Host-specific driving force in human immunodeficiency virus type 1 evolution in vivo.
Pubmed ID: 9032400
Pubmed Central ID: PMC191373
Journal: Journal of virology
Publication Date: March 1, 1997
MeSH Terms: Humans, HIV-1, Base Sequence, DNA, Viral, Time Factors, Evolution, Molecular, Amino Acid Sequence, HIV Envelope Protein gp120, Molecular Sequence Data, Peptide Fragments, Sequence Homology, Amino Acid, Mutagenesis
Grants: N01-HB-47002, N01-HB-47003, N01-HB-97074
Authors: Busch MP, Mosley JW, Diaz RS, Zhang L, Mayer A, Ho DD
Cite As: Zhang L, Diaz RS, Ho DD, Mosley JW, Busch MP, Mayer A. Host-specific driving force in human immunodeficiency virus type 1 evolution in vivo. J Virol 1997 Mar;71(3):2555-61.
Studies:
Abstract
To investigate the process of human immunodeficiency virus type 1 (HIV-1) evolution in vivo, a total of 179 HIV-1 V3 sequences derived from cell-free plasma were determined from serial samples in three epidemiologically linked individuals (one infected blood donor and two transfusion recipients) over a maximum period of 8 years. A systematic analysis of pairwise comparisons of intrapatient sequences, both within and between each sample time point, revealed a preponderance and accumulation of nonsynonymous rather than synonymous substitutions in the V3 loop and flanking regions as they diverged over time. This strongly argues for the dominant role that positive selection for amino acid change plays in governing the pattern and process of HIV-1 env V3 evolution in vivo and nullifies hypotheses of purely neutral or mutation-driven evolution or completely chance events.
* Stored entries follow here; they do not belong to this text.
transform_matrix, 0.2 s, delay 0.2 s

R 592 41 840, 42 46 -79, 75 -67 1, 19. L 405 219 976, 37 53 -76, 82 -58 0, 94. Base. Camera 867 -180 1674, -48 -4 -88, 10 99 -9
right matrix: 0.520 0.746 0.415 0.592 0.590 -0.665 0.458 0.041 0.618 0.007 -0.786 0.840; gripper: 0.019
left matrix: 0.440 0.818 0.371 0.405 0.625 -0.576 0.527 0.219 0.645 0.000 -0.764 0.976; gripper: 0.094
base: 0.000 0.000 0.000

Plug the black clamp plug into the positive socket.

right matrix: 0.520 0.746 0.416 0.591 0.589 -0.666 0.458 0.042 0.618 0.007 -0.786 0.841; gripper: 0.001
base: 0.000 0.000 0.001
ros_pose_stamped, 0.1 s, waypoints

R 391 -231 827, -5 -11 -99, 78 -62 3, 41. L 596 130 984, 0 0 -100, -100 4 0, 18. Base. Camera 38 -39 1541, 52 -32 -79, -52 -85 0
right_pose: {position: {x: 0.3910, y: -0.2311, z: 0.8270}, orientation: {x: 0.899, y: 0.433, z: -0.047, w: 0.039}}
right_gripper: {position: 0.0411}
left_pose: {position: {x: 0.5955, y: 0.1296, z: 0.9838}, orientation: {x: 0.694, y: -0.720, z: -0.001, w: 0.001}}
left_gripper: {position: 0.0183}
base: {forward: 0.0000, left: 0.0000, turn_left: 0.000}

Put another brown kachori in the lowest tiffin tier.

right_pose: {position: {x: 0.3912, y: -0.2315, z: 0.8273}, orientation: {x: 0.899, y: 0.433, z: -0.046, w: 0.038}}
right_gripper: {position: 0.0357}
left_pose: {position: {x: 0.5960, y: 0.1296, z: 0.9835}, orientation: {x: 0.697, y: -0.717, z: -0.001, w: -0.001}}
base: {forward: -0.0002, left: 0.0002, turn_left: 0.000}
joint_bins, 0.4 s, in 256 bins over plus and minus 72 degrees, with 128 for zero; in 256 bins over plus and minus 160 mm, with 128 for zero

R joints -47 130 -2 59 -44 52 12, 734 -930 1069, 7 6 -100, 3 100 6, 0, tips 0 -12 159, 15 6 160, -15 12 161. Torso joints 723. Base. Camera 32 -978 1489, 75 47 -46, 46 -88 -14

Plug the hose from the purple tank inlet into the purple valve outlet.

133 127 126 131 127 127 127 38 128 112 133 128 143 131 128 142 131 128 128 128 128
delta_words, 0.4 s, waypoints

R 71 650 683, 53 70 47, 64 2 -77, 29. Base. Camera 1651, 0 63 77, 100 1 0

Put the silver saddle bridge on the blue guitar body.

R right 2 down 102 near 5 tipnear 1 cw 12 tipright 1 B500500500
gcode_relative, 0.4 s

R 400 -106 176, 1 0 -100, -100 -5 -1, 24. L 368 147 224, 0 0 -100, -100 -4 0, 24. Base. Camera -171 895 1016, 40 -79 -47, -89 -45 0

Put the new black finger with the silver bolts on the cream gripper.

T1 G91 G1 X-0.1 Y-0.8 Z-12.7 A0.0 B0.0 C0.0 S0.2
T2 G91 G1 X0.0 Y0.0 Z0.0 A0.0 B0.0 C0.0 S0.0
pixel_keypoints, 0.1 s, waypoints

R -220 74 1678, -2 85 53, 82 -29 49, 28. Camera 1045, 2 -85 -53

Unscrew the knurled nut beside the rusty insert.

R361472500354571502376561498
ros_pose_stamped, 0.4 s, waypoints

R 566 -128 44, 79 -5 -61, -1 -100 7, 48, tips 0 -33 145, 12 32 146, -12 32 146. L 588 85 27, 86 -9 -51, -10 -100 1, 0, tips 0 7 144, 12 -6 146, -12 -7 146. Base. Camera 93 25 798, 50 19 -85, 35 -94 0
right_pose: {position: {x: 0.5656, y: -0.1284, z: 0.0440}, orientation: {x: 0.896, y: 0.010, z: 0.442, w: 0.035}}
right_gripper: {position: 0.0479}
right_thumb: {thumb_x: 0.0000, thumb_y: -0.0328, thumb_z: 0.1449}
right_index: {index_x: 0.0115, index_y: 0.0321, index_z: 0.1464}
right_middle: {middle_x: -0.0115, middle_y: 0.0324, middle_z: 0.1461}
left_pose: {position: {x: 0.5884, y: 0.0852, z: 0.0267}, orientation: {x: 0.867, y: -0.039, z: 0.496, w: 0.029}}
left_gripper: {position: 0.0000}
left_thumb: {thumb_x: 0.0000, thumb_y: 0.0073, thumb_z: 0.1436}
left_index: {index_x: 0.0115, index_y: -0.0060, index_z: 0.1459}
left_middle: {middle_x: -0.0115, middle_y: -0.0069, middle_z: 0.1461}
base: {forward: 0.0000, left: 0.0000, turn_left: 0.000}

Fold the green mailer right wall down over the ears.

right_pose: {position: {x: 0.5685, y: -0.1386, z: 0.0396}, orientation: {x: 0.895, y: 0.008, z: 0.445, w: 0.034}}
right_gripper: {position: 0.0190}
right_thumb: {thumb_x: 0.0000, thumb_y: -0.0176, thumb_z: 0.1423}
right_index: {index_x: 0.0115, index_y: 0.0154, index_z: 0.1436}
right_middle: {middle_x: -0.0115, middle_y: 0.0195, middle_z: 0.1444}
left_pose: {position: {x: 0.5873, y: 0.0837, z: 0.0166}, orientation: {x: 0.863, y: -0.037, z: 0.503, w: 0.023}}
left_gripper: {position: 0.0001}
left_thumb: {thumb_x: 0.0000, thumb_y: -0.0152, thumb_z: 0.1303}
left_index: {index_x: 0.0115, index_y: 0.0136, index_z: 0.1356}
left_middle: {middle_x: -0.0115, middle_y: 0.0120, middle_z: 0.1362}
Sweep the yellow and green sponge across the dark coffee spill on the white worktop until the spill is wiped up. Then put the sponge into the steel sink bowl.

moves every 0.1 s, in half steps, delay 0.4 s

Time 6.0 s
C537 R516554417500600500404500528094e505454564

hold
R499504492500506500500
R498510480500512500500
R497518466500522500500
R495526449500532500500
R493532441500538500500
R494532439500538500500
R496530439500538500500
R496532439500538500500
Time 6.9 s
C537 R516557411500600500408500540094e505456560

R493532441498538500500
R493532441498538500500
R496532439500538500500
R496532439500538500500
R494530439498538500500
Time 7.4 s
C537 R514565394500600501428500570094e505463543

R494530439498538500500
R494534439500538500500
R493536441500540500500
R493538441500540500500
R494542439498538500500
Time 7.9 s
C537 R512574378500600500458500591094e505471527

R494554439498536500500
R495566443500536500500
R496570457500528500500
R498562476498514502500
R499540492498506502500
In addition, different rates of evolution of HIV-1 were observed in these three different individuals infected with the same viral strain, suggesting that the degree of positive pressure for HIV-1 amino acid change is host dependent. Finally, the observed similar rate of accumulation in divergence within and between infected individuals suggests that the process of genetic divergence in the HIV epidemic proceeds regardless of host-to-host transmission events, i.e., that transmission does not reset the evolutionary clock.